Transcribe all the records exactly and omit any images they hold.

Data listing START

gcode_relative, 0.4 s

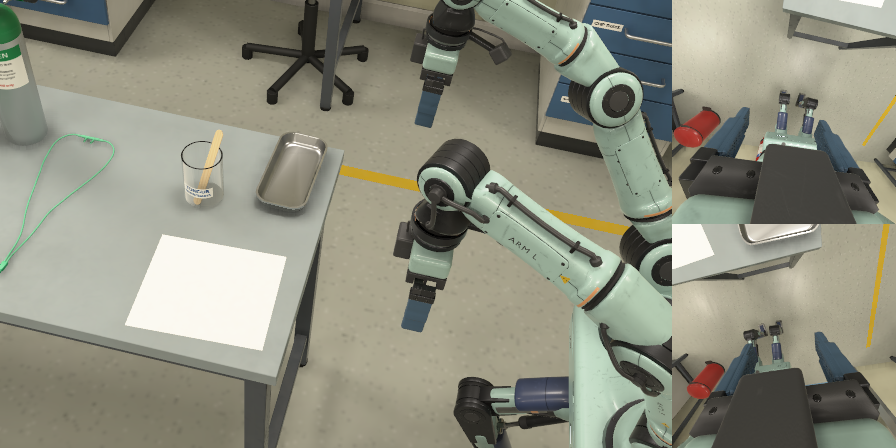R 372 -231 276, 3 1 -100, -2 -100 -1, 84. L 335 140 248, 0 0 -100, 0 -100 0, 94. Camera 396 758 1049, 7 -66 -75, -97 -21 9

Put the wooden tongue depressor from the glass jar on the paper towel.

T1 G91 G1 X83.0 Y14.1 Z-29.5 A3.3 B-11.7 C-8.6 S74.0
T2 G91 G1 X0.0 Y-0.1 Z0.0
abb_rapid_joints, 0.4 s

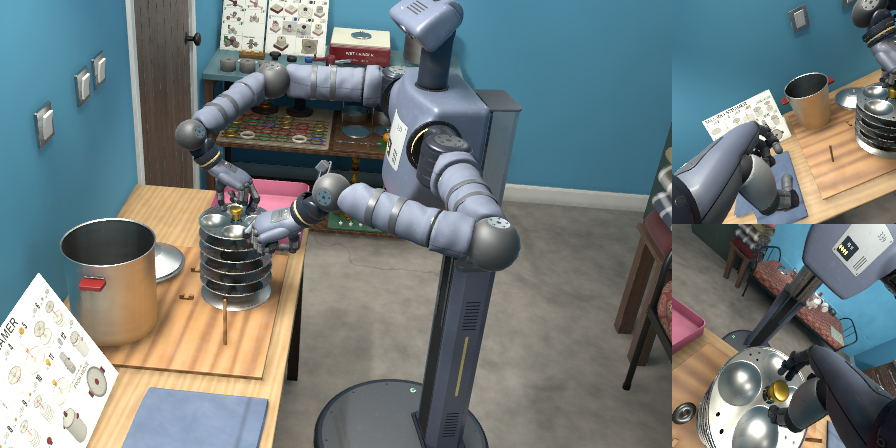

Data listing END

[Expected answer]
gcode_relative, 0.4 s

R 372 -231 276, 3 1 -100, -2 -100 -1, 84. L 335 140 248, 0 0 -100, 0 -100 0, 94. Camera 396 758 1049, 7 -66 -75, -97 -21 9

Put the wooden tongue depressor from the glass jar on the paper towel.

T1 G91 G1 X83.0 Y14.1 Z-29.5 A3.3 B-11.7 C-8.6 S74.0
T2 G91 G1 X0.0 Y-0.1 Z0.0
abb_rapid_joints, 0.4 s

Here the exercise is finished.